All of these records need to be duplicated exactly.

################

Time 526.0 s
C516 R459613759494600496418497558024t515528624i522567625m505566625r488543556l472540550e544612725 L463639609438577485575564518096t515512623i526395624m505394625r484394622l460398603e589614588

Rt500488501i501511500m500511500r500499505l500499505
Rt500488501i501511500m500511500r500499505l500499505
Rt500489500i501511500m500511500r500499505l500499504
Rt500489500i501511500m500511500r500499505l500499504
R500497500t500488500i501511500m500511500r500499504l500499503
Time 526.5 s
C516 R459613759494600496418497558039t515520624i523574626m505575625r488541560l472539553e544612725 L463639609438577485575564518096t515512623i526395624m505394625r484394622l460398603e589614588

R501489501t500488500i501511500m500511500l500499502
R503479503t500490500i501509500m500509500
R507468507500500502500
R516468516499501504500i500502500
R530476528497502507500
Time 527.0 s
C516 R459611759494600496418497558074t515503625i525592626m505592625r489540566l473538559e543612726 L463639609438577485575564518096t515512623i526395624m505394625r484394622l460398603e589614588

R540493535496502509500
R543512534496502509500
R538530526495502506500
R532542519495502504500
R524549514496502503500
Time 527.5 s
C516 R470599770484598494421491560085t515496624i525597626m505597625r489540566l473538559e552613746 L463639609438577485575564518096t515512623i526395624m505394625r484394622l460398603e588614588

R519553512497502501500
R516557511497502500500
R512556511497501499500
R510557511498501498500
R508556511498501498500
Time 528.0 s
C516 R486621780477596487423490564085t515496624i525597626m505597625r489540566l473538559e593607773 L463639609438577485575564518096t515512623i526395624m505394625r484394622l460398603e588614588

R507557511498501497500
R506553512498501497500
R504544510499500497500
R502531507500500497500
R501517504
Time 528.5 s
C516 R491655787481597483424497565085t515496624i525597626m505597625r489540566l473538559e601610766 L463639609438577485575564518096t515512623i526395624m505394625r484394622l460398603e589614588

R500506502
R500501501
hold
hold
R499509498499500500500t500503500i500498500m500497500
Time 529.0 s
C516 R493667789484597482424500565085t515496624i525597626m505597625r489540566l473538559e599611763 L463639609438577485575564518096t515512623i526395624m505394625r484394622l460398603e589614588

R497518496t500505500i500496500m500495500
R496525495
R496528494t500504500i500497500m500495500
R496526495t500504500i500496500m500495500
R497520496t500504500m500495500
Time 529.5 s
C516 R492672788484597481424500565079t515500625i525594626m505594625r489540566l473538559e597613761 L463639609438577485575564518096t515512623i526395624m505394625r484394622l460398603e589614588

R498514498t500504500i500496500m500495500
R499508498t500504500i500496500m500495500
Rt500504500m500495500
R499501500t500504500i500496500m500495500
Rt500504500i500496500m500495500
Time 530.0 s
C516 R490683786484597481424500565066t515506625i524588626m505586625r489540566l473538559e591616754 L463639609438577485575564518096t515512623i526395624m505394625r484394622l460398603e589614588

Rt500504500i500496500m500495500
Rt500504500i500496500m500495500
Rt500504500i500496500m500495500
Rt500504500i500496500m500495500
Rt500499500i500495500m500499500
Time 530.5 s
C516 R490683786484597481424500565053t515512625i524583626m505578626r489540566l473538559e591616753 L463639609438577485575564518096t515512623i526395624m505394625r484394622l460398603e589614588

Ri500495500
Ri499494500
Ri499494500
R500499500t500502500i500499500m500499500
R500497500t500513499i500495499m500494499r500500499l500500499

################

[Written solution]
Time 526.0 s
C516 R459613759494600496418497558024t515528624i522567625m505566625r488543556l472540550e544612725 L463639609438577485575564518096t515512623i526395624m505394625r484394622l460398603e589614588

Rt500488501i501511500m500511500r500499505l500499505
Rt500488501i501511500m500511500r500499505l500499505
Rt500489500i501511500m500511500r500499505l500499504
Rt500489500i501511500m500511500r500499505l500499504
R500497500t500488500i501511500m500511500r500499504l500499503
Time 526.5 s
C516 R459613759494600496418497558039t515520624i523574626m505575625r488541560l472539553e544612725 L463639609438577485575564518096t515512623i526395624m505394625r484394622l460398603e589614588

R501489501t500488500i501511500m500511500l500499502
R503479503t500490500i501509500m500509500
R507468507500500502500
R516468516499501504500i500502500
R530476528497502507500
Time 527.0 s
C516 R459611759494600496418497558074t515503625i525592626m505592625r489540566l473538559e543612726 L463639609438577485575564518096t515512623i526395624m505394625r484394622l460398603e589614588

R540493535496502509500
R543512534496502509500
R538530526495502506500
R532542519495502504500
R524549514496502503500
Time 527.5 s
C516 R470599770484598494421491560085t515496624i525597626m505597625r489540566l473538559e552613746 L463639609438577485575564518096t515512623i526395624m505394625r484394622l460398603e588614588

R519553512497502501500
R516557511497502500500
R512556511497501499500
R510557511498501498500
R508556511498501498500
Time 528.0 s
C516 R486621780477596487423490564085t515496624i525597626m505597625r489540566l473538559e593607773 L463639609438577485575564518096t515512623i526395624m505394625r484394622l460398603e588614588

R507557511498501497500
R506553512498501497500
R504544510499500497500
R502531507500500497500
R501517504
Time 528.5 s
C516 R491655787481597483424497565085t515496624i525597626m505597625r489540566l473538559e601610766 L463639609438577485575564518096t515512623i526395624m505394625r484394622l460398603e589614588

R500506502
R500501501
hold
hold
R499509498499500500500t500503500i500498500m500497500
Time 529.0 s
C516 R493667789484597482424500565085t515496624i525597626m505597625r489540566l473538559e599611763 L463639609438577485575564518096t515512623i526395624m505394625r484394622l460398603e589614588

R497518496t500505500i500496500m500495500
R496525495
R496528494t500504500i500497500m500495500
R496526495t500504500i500496500m500495500
R497520496t500504500m500495500
Time 529.5 s
C516 R492672788484597481424500565079t515500625i525594626m505594625r489540566l473538559e597613761 L463639609438577485575564518096t515512623i526395624m505394625r484394622l460398603e589614588

R498514498t500504500i500496500m500495500
R499508498t500504500i500496500m500495500
Rt500504500m500495500
R499501500t500504500i500496500m500495500
Rt500504500i500496500m500495500
Time 530.0 s
C516 R490683786484597481424500565066t515506625i524588626m505586625r489540566l473538559e591616754 L463639609438577485575564518096t515512623i526395624m505394625r484394622l460398603e589614588

Rt500504500i500496500m500495500
Rt500504500i500496500m500495500
Rt500504500i500496500m500495500
Rt500504500i500496500m500495500
Rt500499500i500495500m500499500
Time 530.5 s
C516 R490683786484597481424500565053t515512625i524583626m505578626r489540566l473538559e591616753 L463639609438577485575564518096t515512623i526395624m505394625r484394622l460398603e589614588

Ri500495500
Ri499494500
Ri499494500
R500499500t500502500i500499500m500499500
R500497500t500513499i500495499m500494499r500500499l500500499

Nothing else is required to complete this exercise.